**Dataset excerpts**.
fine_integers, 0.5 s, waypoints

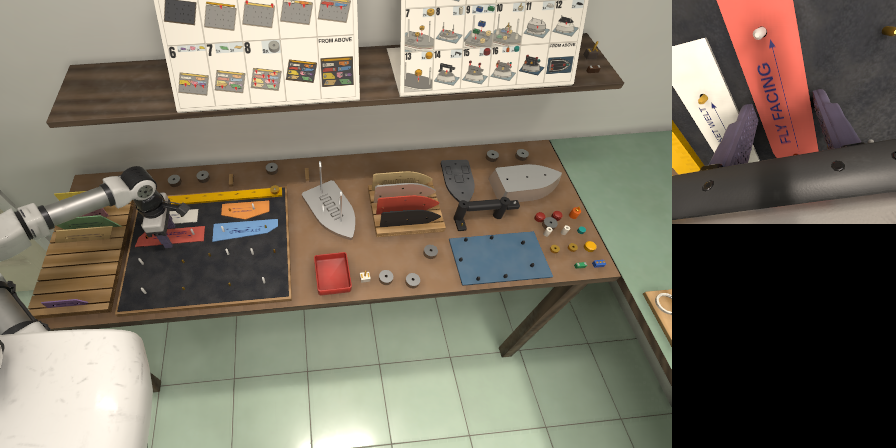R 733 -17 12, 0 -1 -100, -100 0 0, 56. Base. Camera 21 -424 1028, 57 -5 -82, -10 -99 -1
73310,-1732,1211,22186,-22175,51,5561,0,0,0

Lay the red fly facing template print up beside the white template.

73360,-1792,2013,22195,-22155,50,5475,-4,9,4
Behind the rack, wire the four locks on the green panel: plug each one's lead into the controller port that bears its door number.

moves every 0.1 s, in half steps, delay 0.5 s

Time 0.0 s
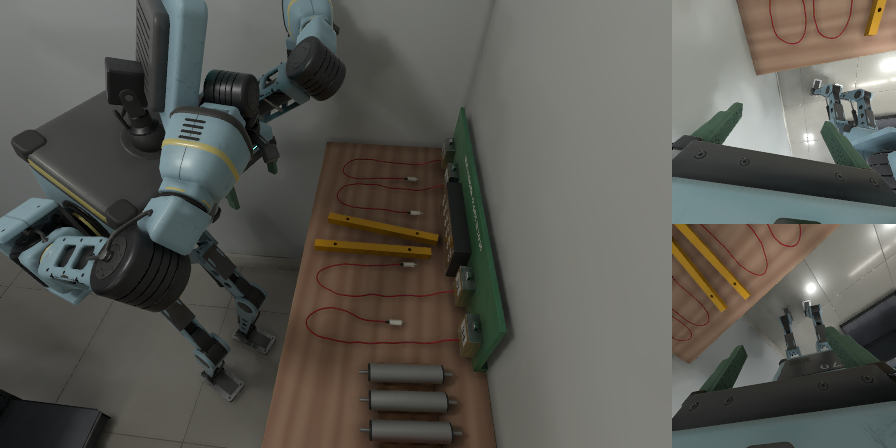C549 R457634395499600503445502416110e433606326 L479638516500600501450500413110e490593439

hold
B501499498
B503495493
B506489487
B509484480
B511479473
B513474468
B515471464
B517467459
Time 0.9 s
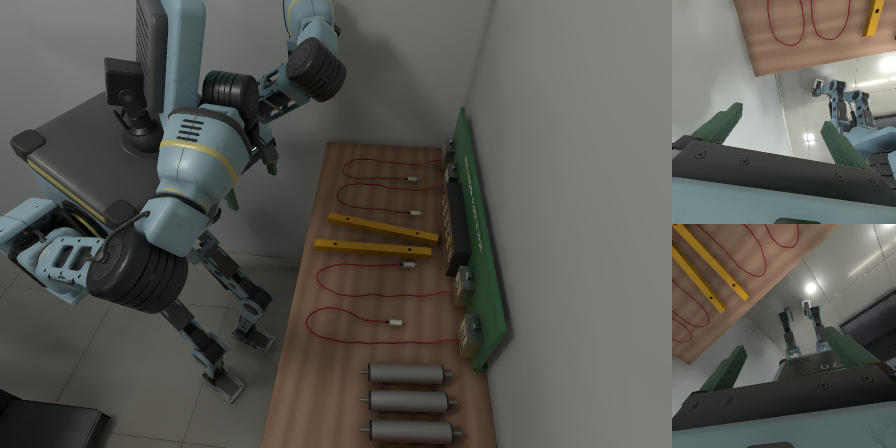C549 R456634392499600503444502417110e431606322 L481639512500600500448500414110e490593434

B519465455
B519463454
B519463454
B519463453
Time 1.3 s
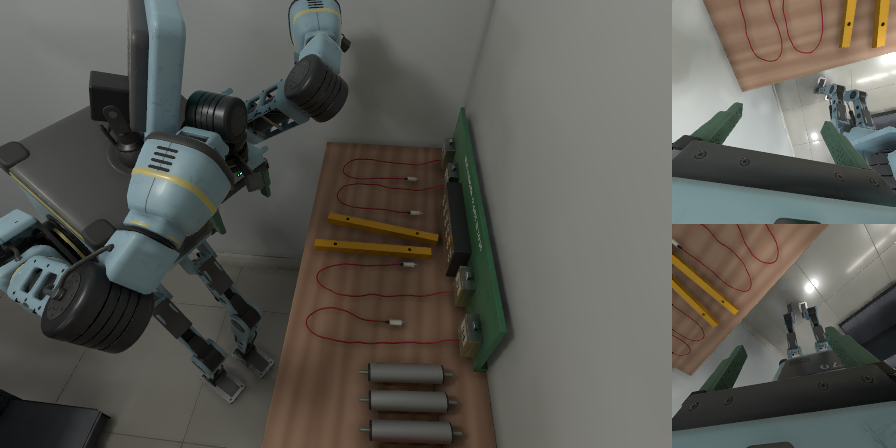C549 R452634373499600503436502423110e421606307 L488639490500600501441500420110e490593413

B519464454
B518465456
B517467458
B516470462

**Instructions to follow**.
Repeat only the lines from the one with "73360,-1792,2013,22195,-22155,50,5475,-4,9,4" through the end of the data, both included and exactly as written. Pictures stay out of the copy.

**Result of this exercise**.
73360,-1792,2013,22195,-22155,50,5475,-4,9,4
Behind the rack, wire the four locks on the green panel: plug each one's lead into the controller port that bears its door number.

moves every 0.1 s, in half steps, delay 0.5 s

Time 0.0 s
C549 R457634395499600503445502416110e433606326 L479638516500600501450500413110e490593439

hold
B501499498
B503495493
B506489487
B509484480
B511479473
B513474468
B515471464
B517467459
Time 0.9 s
C549 R456634392499600503444502417110e431606322 L481639512500600500448500414110e490593434

B519465455
B519463454
B519463454
B519463453
Time 1.3 s
C549 R452634373499600503436502423110e421606307 L488639490500600501441500420110e490593413

B519464454
B518465456
B517467458
B516470462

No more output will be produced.